小鼠是长久蛰居在后院厨房的一只老鼠,每日就在厨房跟在丫鬟们后面,捡点残渣碎末来吃。当然,若没下人在,小鼠也会溜出来偷吃锅碗里的食物,不过要万分小心,自己三个兄弟都死在偷吃上了。
这次小鼠见小厨房没人,提着双腿跑到竈头上,盛着奶酪的小碗安放在那儿,小鼠辨别了奶酪里是否有毒,才敢吃一二。
吃了一点子后,小鼠觉得味道比一个月吃的要好吃些。还记得一个月前,夫人谢贤诞下一位男孩,欢喜得全府不要不要的,其中姨太太雪梅听了之后甚至当场昏倒。
也是可笑了,杨长清百忙之中还得吩咐大夫照看雪梅,替她诊断,雪梅只是太兴奋了一点儿,多加休养,并无大碍,杨长清听了才放心,但凡是有谢贤的东西,都送去给雪梅吃一些补一补身体。
那次事发重大,好吃的也多,小鼠的几个兄弟就拉着小鼠出去了,在红梅院委实吃了不少好物,不过听到雪梅跟玉瓶儿说:“天啊,瓶儿,我想要的终于要实现了,就快实现了。”
小鼠不知道姨太太要实现什么,但把桌上摆放的一些果品儿吃了,一溜烟跑回厨房了。想起玉瓶儿,小鼠也有一堆话要说。谢贤前脚诞下孩子,玉瓶儿后脚就宣布自己怀孕了。
杨长清当时整个人都呆在那儿,或许他没想到同时发生两件好事罢,正所谓好事成双,这也算他的造化。小鼠酸溜溜地想,一面将奶酪吃个底朝天。

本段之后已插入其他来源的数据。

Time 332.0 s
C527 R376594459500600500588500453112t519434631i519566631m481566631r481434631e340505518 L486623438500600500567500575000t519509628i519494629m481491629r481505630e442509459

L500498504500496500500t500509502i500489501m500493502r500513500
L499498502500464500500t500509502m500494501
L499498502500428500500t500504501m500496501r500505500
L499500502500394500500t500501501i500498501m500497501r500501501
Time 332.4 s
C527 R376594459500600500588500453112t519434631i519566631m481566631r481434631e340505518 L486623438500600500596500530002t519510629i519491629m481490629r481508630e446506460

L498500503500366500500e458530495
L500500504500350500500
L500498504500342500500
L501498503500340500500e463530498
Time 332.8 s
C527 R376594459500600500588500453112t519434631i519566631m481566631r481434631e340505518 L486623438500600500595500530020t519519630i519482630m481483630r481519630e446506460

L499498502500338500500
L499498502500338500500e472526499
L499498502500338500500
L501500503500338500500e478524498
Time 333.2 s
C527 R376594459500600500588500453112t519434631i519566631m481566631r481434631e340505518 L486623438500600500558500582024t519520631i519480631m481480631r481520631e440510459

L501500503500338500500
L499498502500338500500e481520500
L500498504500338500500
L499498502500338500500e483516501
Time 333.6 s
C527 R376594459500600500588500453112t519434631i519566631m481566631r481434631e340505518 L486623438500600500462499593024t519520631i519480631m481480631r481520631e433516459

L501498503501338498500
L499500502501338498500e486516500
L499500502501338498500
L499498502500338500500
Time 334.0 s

“哐当”一声,门被推开了。说时迟,那时快,小鼠连忙跳下竈臺,匆匆跑进一个老鼠洞里。两个穿着暗花细丝褶锻裙的丫鬟匆匆跑进来,小鼠只看到四条腿不停迈动。
“啊呀,哪个不长眼睛的吃了夫人的奶酪。”一个丫鬟叫道。
“你瞧就剩下这么点儿了,被夫人知道又要骂死。”另外一个丫鬟说着,小鼠接着就听到了一连串声音,有揭开锅盖清脆的声响,有拔开瓶塞爆破的声响,小老鼠偷偷探出半个头,小心翼翼观察着两个丫鬟。

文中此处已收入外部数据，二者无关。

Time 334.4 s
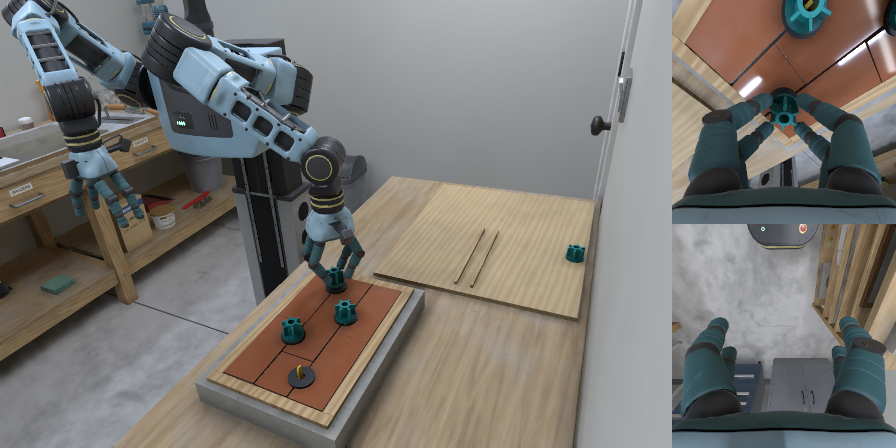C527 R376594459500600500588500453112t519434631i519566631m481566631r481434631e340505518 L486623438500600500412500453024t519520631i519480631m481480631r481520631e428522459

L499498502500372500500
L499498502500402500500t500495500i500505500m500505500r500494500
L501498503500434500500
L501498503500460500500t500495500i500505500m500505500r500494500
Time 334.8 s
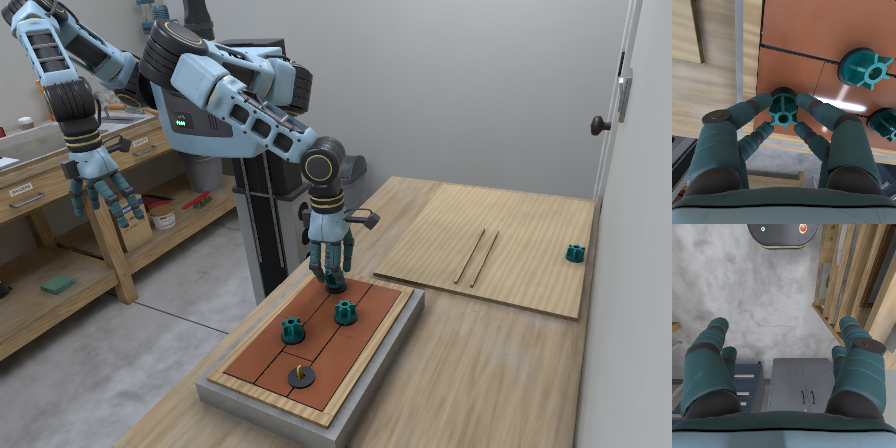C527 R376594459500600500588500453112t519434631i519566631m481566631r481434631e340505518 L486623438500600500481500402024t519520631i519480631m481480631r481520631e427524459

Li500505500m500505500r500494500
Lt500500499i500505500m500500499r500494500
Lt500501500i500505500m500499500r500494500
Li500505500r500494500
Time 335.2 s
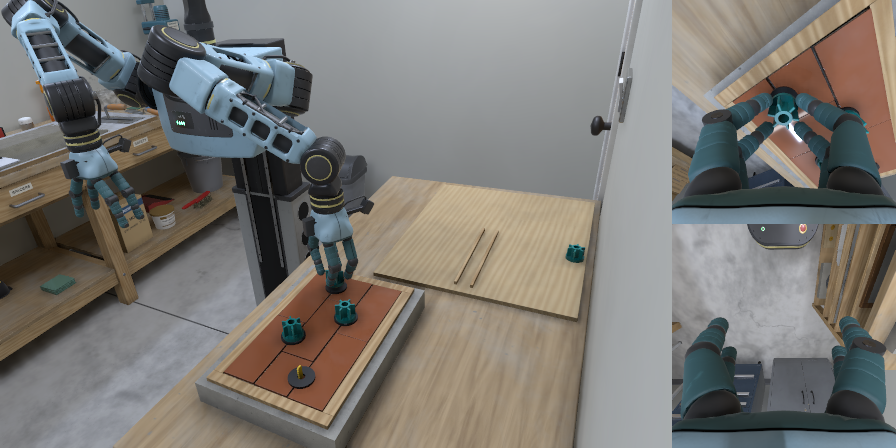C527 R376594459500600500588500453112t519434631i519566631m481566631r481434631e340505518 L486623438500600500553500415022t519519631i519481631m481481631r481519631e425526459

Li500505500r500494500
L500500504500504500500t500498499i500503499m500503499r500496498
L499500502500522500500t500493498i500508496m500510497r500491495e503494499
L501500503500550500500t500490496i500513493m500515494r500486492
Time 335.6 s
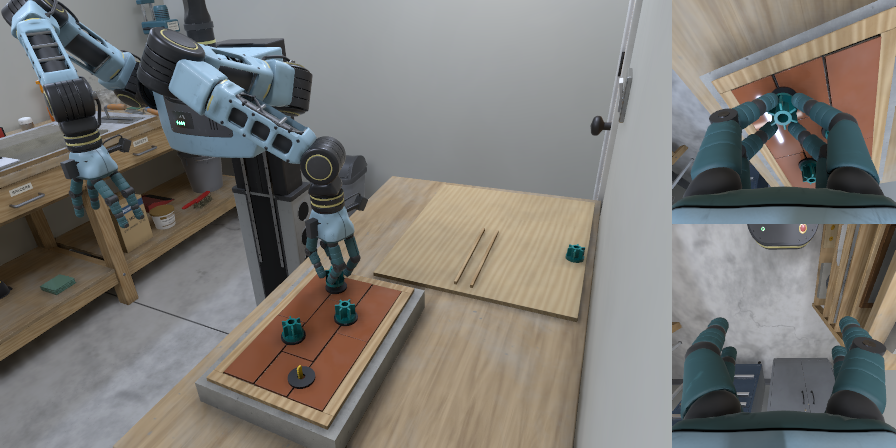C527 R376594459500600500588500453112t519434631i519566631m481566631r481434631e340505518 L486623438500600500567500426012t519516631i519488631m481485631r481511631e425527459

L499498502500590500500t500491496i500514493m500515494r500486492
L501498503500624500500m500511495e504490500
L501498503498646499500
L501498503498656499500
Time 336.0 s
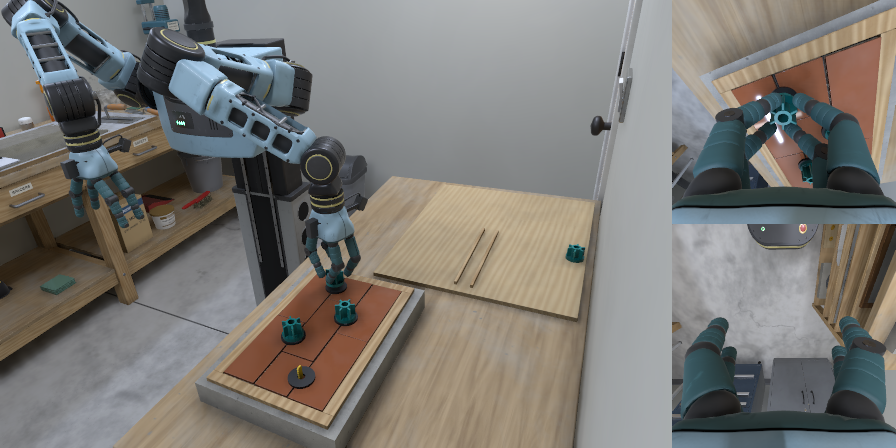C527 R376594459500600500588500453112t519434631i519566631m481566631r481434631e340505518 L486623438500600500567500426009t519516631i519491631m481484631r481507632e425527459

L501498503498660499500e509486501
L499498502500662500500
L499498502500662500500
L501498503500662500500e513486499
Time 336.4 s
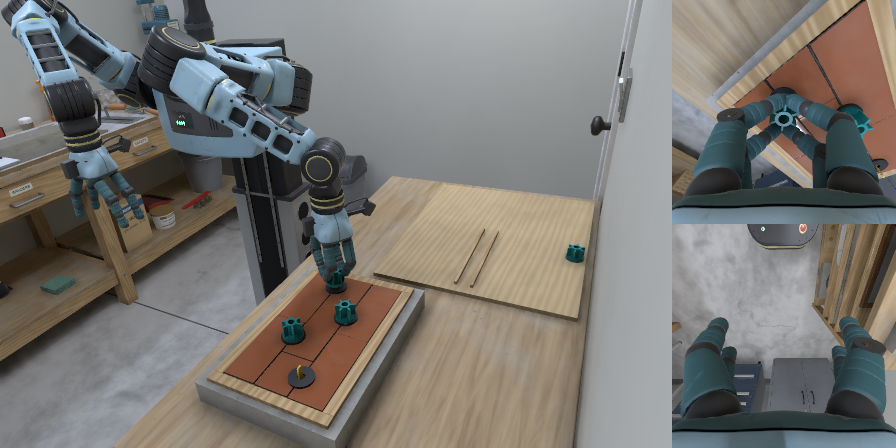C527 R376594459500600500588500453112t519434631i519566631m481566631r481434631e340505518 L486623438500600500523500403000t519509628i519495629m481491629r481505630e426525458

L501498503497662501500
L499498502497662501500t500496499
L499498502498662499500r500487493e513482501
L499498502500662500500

外面的轻薄曙光从窗格洒进来,小老鼠浑身灰黑,但是尾巴末端一段却是雪白无比。它乘着两个丫鬟围着奶酪急得团团转之际,从门槛儿溜到外面去了。
外面的天气真好,许长一段时间小鼠都没有见到这么好的春光。庭院中的桃花开得如火如荼,有小丫鬟拿着簸箕,踩在石头凳子上采摘风拂飘动的桃花。庭院中热闹非凡,有的丫鬟在晾白菜叶子,有的丫鬟结伴打水,有的则不知道在嬉笑什么。
但是最重要的一点是,没有任何一个丫鬟註意到自己这只灰不溜秋的小老鼠,小鼠开心地从门口溜出去,到了后花园,小鼠只看到两双脚在走动。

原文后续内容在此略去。